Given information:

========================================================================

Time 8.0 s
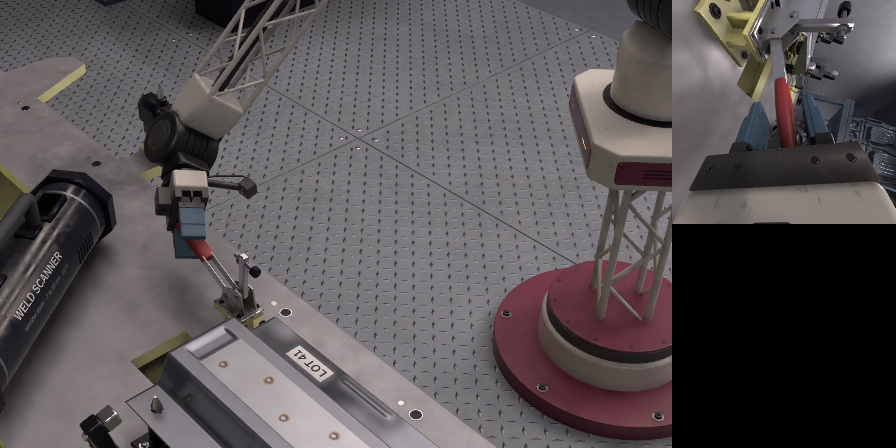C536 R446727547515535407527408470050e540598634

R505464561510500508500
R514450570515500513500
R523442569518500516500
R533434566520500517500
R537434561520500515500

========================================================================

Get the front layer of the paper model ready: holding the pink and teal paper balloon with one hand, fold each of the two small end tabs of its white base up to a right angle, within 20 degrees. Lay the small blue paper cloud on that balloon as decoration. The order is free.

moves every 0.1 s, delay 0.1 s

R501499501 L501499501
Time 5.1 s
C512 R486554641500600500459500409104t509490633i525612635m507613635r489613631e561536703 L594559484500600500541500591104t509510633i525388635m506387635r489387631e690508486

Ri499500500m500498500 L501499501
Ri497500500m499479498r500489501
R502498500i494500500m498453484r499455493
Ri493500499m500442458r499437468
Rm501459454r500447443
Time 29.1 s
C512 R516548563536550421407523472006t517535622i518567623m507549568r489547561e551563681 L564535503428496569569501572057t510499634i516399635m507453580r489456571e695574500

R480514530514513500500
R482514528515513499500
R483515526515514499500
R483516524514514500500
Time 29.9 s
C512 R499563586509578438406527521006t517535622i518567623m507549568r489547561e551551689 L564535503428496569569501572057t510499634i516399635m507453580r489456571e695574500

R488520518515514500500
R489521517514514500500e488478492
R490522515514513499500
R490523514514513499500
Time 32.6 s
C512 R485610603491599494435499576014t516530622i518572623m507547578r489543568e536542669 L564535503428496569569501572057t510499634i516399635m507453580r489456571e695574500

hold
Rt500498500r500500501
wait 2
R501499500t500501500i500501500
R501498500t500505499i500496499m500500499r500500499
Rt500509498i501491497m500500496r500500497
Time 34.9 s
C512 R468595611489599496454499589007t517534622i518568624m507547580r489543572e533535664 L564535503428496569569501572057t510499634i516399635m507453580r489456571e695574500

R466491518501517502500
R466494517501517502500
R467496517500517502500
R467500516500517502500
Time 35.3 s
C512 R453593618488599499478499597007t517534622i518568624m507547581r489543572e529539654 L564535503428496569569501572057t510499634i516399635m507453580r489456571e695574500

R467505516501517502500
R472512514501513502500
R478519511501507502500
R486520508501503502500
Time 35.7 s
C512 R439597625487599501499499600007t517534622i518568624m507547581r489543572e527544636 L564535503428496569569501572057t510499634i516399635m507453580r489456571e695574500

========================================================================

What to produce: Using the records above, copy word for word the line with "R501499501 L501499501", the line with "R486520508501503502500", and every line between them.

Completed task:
R501499501 L501499501
Time 5.1 s
C512 R486554641500600500459500409104t509490633i525612635m507613635r489613631e561536703 L594559484500600500541500591104t509510633i525388635m506387635r489387631e690508486

Ri499500500m500498500 L501499501
Ri497500500m499479498r500489501
R502498500i494500500m498453484r499455493
Ri493500499m500442458r499437468
Rm501459454r500447443
Time 29.1 s
C512 R516548563536550421407523472006t517535622i518567623m507549568r489547561e551563681 L564535503428496569569501572057t510499634i516399635m507453580r489456571e695574500

R480514530514513500500
R482514528515513499500
R483515526515514499500
R483516524514514500500
Time 29.9 s
C512 R499563586509578438406527521006t517535622i518567623m507549568r489547561e551551689 L564535503428496569569501572057t510499634i516399635m507453580r489456571e695574500

R488520518515514500500
R489521517514514500500e488478492
R490522515514513499500
R490523514514513499500
Time 32.6 s
C512 R485610603491599494435499576014t516530622i518572623m507547578r489543568e536542669 L564535503428496569569501572057t510499634i516399635m507453580r489456571e695574500

hold
Rt500498500r500500501
wait 2
R501499500t500501500i500501500
R501498500t500505499i500496499m500500499r500500499
Rt500509498i501491497m500500496r500500497
Time 34.9 s
C512 R468595611489599496454499589007t517534622i518568624m507547580r489543572e533535664 L564535503428496569569501572057t510499634i516399635m507453580r489456571e695574500

R466491518501517502500
R466494517501517502500
R467496517500517502500
R467500516500517502500
Time 35.3 s
C512 R453593618488599499478499597007t517534622i518568624m507547581r489543572e529539654 L564535503428496569569501572057t510499634i516399635m507453580r489456571e695574500

R467505516501517502500
R472512514501513502500
R478519511501507502500
R486520508501503502500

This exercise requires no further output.